You need to link your programs to the dl library for this to work (such as -ldl in gcc).

The returned handle can be used to retrieve symbol addresses and then to convert them to function pointers. Theres dlsym() on POSIX and GetProcAddress() on Windows machines. The following code does that cross-platform for SDL_SetVideoMode():

SDL_Surface * (*p_SDL_SetVideoMode)(int, int, int, Uint32);
#ifdef _WIN32
    p_SDL_SetVideoMode = 
        (SDL_Surface * (*)(int, int, int, Uint32)) GetProcAddress(libhandle, "SDL_SetVideoMode");
    p_SDL_SetVideoMode = 
        (SDL_Surface * (*)(int, int, int, Uint32)) dlsym(libhandle, "SDL_SetVideoMode");

You need to look at the header files (/usr/include/SDL/SDL_video.h) for the exact declaration (return and parameter types).

Theres a problem here, when casting from an void pointer that is returned by dlsym() to a function pointer which is prohibited by the C/C++ ISO standards. I’m using a simple explicit (C-style) cast here and in practice, I not even encountered a warning with modern compilers.

Johan Petersson has written an article (When standards collide: the problem with dlsym) about that problem in Scatter/Gather thoughts, I want to quote:

You probably noticed that I omitted the C-style cast from my earlier example. Alas, most C and C++ compilers will allow the conversion when you use a C-style cast. You may not even get a warning, even though it’s prohibited in ISO C as well as ISO C++. This kind of conversion is a common compiler extension. So common, in fact, that many people don’t realize it’s not in the standards.

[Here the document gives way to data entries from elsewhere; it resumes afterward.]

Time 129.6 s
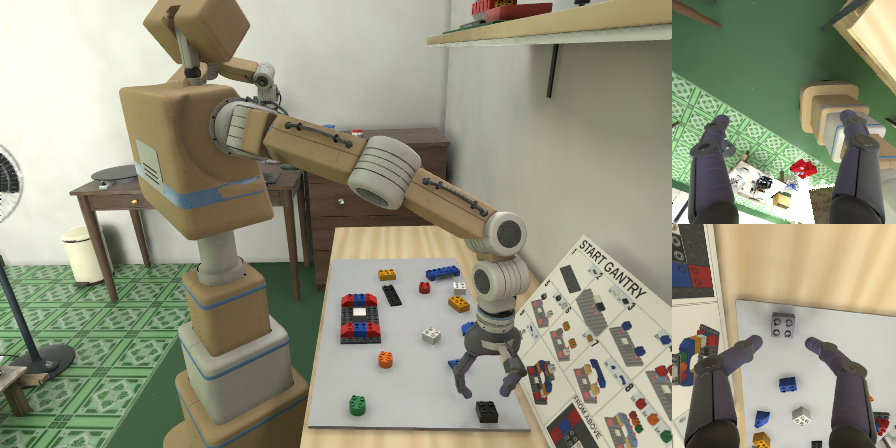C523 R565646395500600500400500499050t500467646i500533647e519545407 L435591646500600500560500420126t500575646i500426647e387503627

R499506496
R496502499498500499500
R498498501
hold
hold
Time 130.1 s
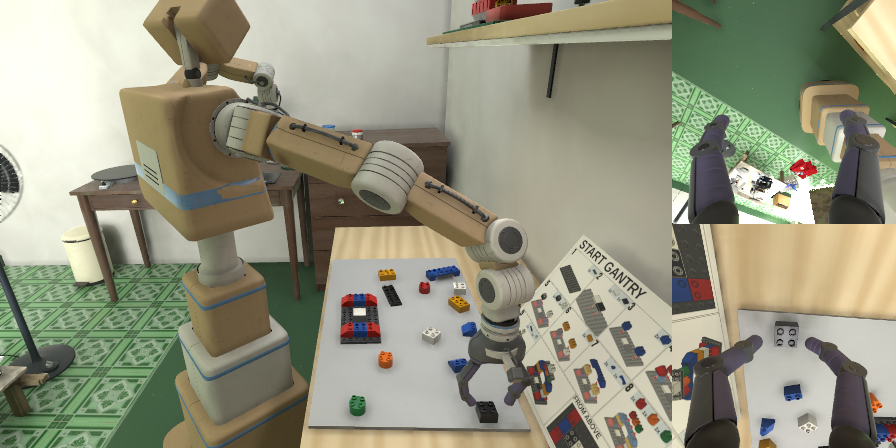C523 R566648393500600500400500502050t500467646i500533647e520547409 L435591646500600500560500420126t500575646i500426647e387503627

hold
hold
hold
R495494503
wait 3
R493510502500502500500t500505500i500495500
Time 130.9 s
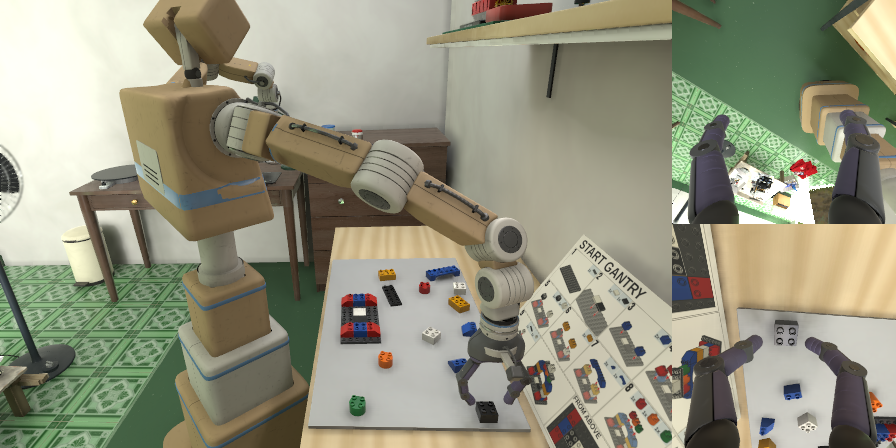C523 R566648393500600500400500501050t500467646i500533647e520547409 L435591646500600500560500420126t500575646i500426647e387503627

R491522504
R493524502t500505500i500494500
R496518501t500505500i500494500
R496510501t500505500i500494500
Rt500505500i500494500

The article is from 2004, I don’t know if the current C/C++ standards had changed any of that.

In the last code snippet theres an redundancy that can be resolved by using a typedef instead:

typedef SDL_Surface * (*Type_SDL_SetVideoMode)(int, int, int, Uint32);
Type_SDL_SetVideoMode p_SDL_SetVideoMode;
#ifdef _WIN32
    p_SDL_SetVideoMode = (Type_SDL_SetVideoMode) GetProcAddress(libhandle, "SDL_SetVideoMode");
    p_SDL_SetVideoMode = (Type_SDL_SetVideoMode) dlsym(libhandle, "SDL_SetVideoMode");

Thats everything you need to call that function: (p_SDL_SetVideoMode)(...); The major problem here is that SDL has over 200 functions that “must” be declared and addressed this way. I’ve written a ruby script for Linux that does that for the SDL headers within /usr/include/SDL, at first it reads the symbol names directly from the shared library utilizing nm, then it parses the header files for the function declarations found by nm and generates the code for the pointer declaration and explicit casts (/dlsym calls) automatically.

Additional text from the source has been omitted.